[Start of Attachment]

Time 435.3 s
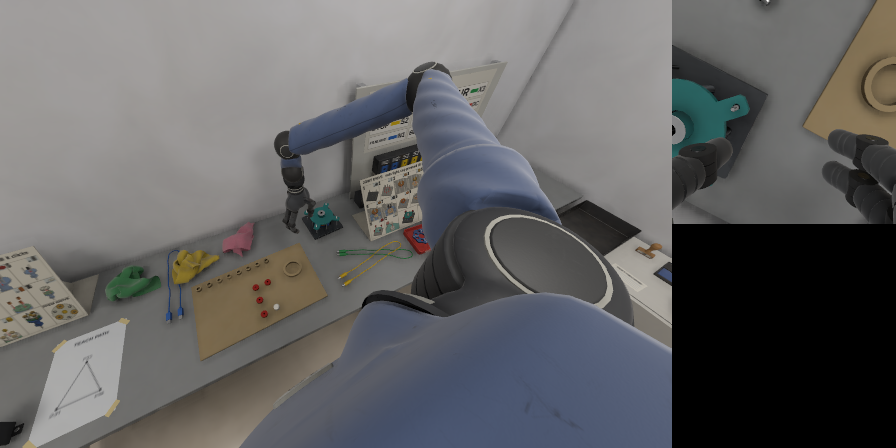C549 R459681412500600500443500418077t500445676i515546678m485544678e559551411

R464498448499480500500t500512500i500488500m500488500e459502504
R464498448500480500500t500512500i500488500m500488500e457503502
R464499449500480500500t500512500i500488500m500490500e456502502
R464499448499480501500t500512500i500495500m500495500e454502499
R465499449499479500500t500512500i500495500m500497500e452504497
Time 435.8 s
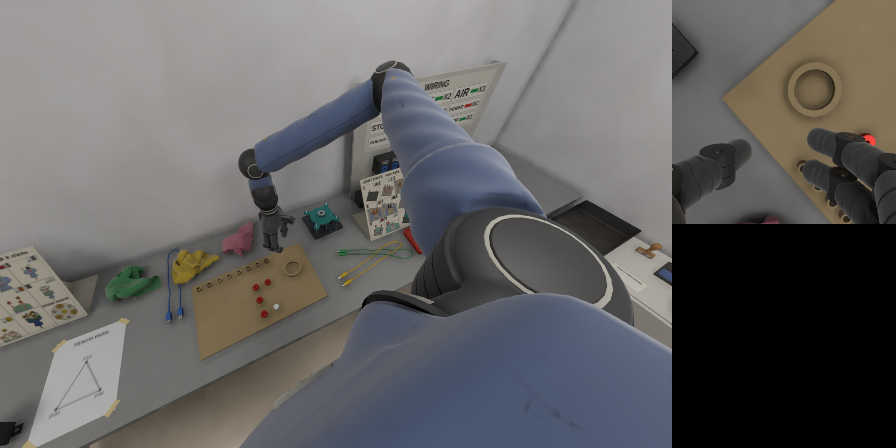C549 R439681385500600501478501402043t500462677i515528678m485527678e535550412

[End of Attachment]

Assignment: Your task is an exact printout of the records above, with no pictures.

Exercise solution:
Time 435.3 s
C549 R459681412500600500443500418077t500445676i515546678m485544678e559551411

R464498448499480500500t500512500i500488500m500488500e459502504
R464498448500480500500t500512500i500488500m500488500e457503502
R464499449500480500500t500512500i500488500m500490500e456502502
R464499448499480501500t500512500i500495500m500495500e454502499
R465499449499479500500t500512500i500495500m500497500e452504497
Time 435.8 s
C549 R439681385500600501478501402043t500462677i515528678m485527678e535550412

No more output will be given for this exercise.